The way in which it lends itself well to individualization is arguably the greatest and the most problematic element of feminism, and it results in an extremely diverse spectrum of beliefs and attitudes that fall under the feminist umbrella. In their article “Abortion: Understanding Differences,” Sidney Callahan and her pro-choice husband Daniel Callahan claim that “Too often, it is assumed that a commitment to feminism entails a prochoice position; but that is only one version of feminism, not necessarily its essence” (Callahan, “Understanding Differences,” 221). “See, pro-lifers can be feminist too!” the pro-life feminist might think.
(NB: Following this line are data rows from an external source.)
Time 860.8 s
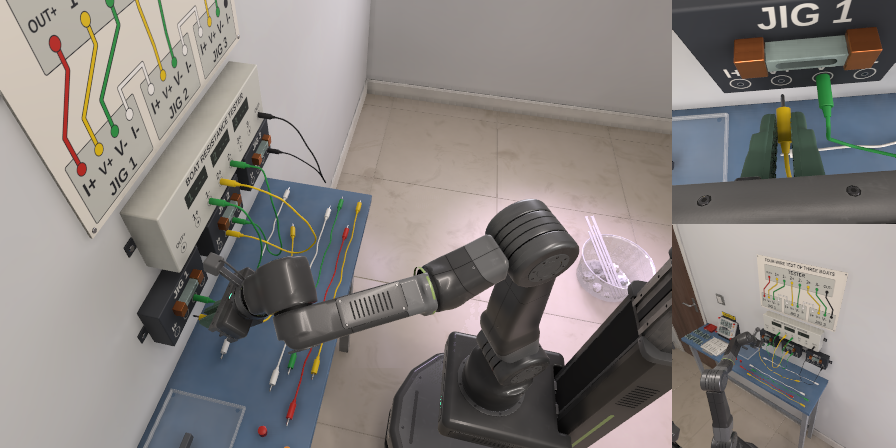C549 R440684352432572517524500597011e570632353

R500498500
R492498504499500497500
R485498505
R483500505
However, this passage neither advocates for pro-life nor pro-choice feminism; instead, it suggests that there exist numerous versions of feminism and in turn supports the idea that there is no one way to be a feminist. Furthermore, feminism is neither exclusively pro-choice nor exclusively pro-life, and to label it either of these would be to dishonor the complexity and multiplicity of the ideology. It is not fair to say that a pro-lifer cannot be a feminist for this very reason. Pro-life feminists are out there--hell, I am one--and we are working toward bridging the gap between the traditionally child-centered anti-abortionists of previous generations and the woman-oriented pro-choice movement.
Sources:
Sidney, Callahan. "Abortion and the Sexual Agenda: A Case for Pro-life Feminism." Ethics: Contemporary Readings. New York City: Routledge, 2004. 275-82. Print.
Callahan, Sidney and Daniel Callahan. “Abortion: Understanding Differences.” Family Planning Perspectives. Vol. 16, No. 5 (Sep. - Oct., 1984), pp. 219-221. Guttmacher Institute. Web. 22 November 2015.
wallsgrove, ruth. "Non—negotiable Feminism." Off Our Backs 26.1 (1996): 5+. JSTOR. Web.15 Dec. 2015.